Мы общались, и я все больше чувствовала сожаление, что не встретился он мне раньше — не только Петера, но и совсем раньше, в юности. Хороший друг, настоящий человек, умный и добрый парень. Настолько хороший, что казалось — таких не бывает.
А еще мне все больше казалось, что рядом идет Юрка, которому шестнадцать, а не двадцать шесть — настолько он был легкий, счастливый, и немного смущенный от своей радости. Но эффекта «первого свидания» не было — приобнимал, целовал при удобном случае, не осторожничал в чувствах, понимая, что страх «спугнуть» уже неуместен. Я не дикий зверек и не шарахнусь от близости. Наоборот. Подкупала его искренность, и бесстрашие — так проявлять эмоции и не стесняться «мальчишества». Он не строил из себя кого-то, кем не являлся.

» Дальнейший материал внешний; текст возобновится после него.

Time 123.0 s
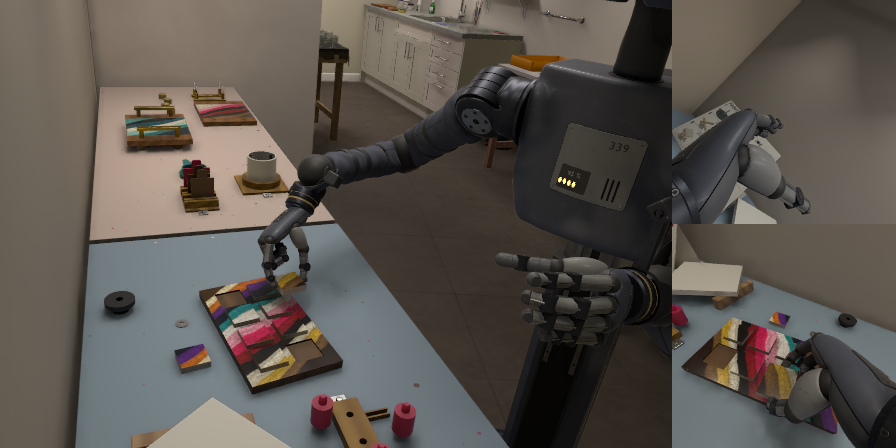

Мы застряли на остановке у набережной. Почти конечная — людей совсем нет, поэтому вне свидетелей он крепко меня обнимал, прижимая к себе и целуя в волосы. Ждали нужный номер монорельса, — Юрген поедет к родителям, а я отсюда пешком собиралась догулять до старой ратуши. Не далеко, а сумею по случаю, сделать разведку хода, через который Катарина попала в пустышку.
— Едет, — услышала его голос и подняла с плеча голову. — Обещай, что если будешь возвращаться домой после девяти вечера, то обязательно на такси. Если что не так, хоть намек, меня вызванивай, я приеду и заберу — где бы не застряла или не занесло. Обещаешь?
Я кивнула. Пришлось расходиться, но на последних секундах я опомнилась и спросила то, что давно собиралась выяснить:
— Юрка, а ты через какой ход на сбой попал, помнишь?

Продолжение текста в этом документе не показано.